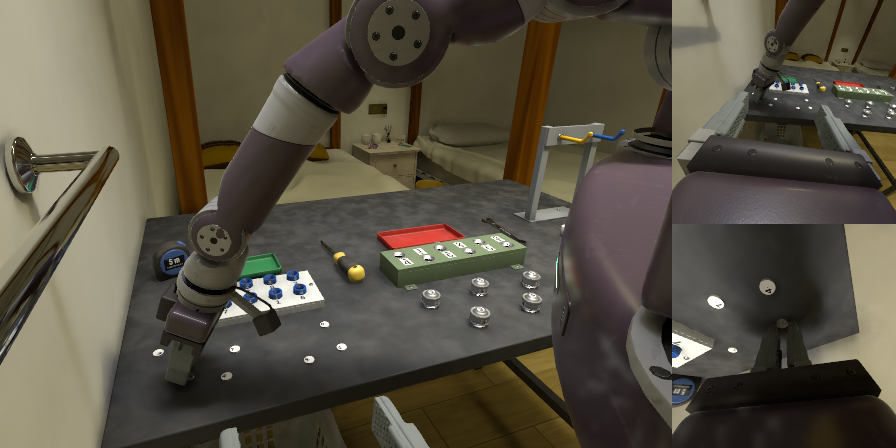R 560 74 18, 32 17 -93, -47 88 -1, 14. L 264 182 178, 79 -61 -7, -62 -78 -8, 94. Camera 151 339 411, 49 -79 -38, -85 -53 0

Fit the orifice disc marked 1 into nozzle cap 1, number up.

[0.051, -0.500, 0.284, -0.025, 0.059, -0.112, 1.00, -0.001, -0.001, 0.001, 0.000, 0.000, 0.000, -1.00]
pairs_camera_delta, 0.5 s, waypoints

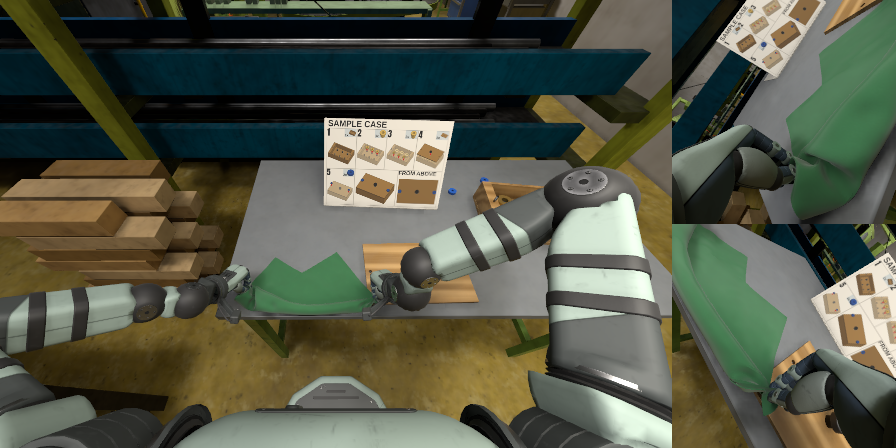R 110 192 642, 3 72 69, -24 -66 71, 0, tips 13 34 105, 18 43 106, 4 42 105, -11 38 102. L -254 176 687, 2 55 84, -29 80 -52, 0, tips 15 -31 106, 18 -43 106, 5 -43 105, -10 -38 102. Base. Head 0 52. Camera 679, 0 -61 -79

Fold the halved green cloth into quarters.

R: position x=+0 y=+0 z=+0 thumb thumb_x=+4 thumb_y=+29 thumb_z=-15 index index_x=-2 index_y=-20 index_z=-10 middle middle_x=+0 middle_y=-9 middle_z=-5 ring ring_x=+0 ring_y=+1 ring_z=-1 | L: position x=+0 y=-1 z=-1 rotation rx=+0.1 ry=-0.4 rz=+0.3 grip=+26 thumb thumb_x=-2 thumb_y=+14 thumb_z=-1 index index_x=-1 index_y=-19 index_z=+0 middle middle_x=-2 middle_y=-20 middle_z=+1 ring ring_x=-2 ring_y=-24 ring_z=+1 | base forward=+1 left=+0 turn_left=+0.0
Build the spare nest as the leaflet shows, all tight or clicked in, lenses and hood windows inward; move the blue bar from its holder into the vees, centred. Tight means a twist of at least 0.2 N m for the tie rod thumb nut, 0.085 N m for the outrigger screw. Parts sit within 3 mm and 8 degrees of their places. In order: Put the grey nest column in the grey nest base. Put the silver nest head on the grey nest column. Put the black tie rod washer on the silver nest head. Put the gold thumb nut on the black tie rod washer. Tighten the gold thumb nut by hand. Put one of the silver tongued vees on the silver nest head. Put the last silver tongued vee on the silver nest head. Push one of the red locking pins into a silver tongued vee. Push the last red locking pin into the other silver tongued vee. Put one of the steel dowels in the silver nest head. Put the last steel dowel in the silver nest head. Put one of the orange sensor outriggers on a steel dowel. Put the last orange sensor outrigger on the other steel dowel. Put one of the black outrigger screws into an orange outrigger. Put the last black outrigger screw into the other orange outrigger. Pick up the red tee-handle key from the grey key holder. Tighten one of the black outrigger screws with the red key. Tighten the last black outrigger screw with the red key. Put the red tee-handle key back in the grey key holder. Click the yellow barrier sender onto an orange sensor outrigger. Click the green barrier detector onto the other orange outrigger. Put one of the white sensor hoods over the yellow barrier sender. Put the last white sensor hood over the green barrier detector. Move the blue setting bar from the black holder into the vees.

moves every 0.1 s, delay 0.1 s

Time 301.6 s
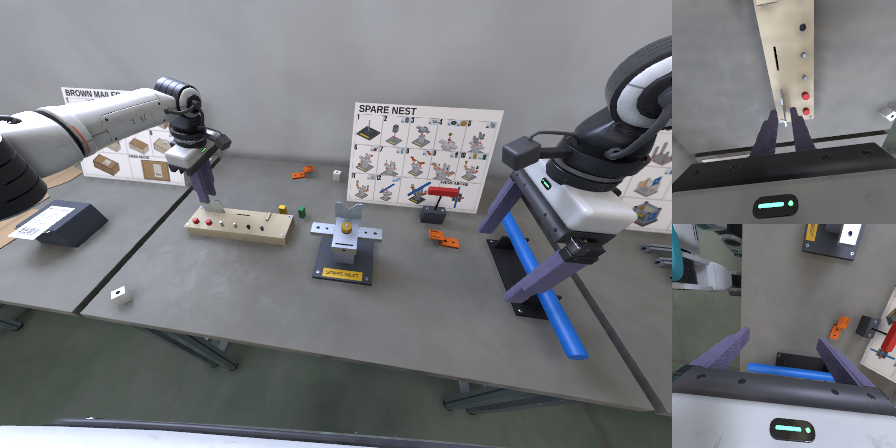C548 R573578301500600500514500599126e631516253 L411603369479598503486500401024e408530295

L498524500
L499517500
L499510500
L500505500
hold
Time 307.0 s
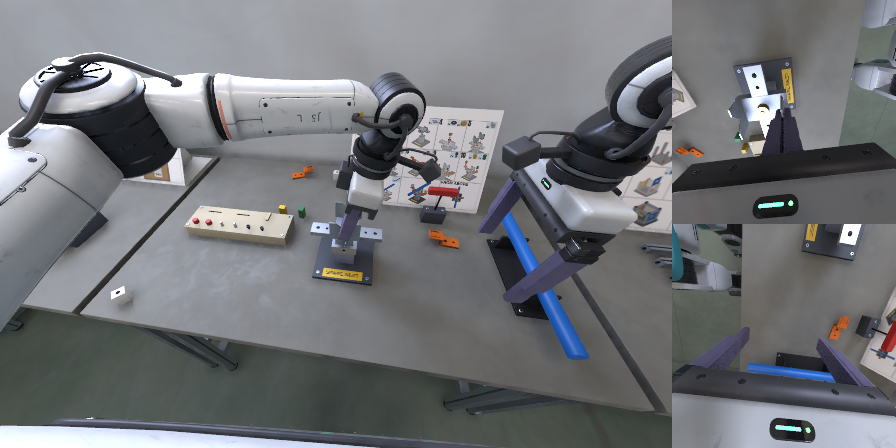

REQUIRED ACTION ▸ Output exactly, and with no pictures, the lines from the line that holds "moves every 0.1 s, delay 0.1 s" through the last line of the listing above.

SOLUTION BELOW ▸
moves every 0.1 s, delay 0.1 s

Time 301.6 s
C548 R573578301500600500514500599126e631516253 L411603369479598503486500401024e408530295

L498524500
L499517500
L499510500
L500505500
hold
Time 307.0 s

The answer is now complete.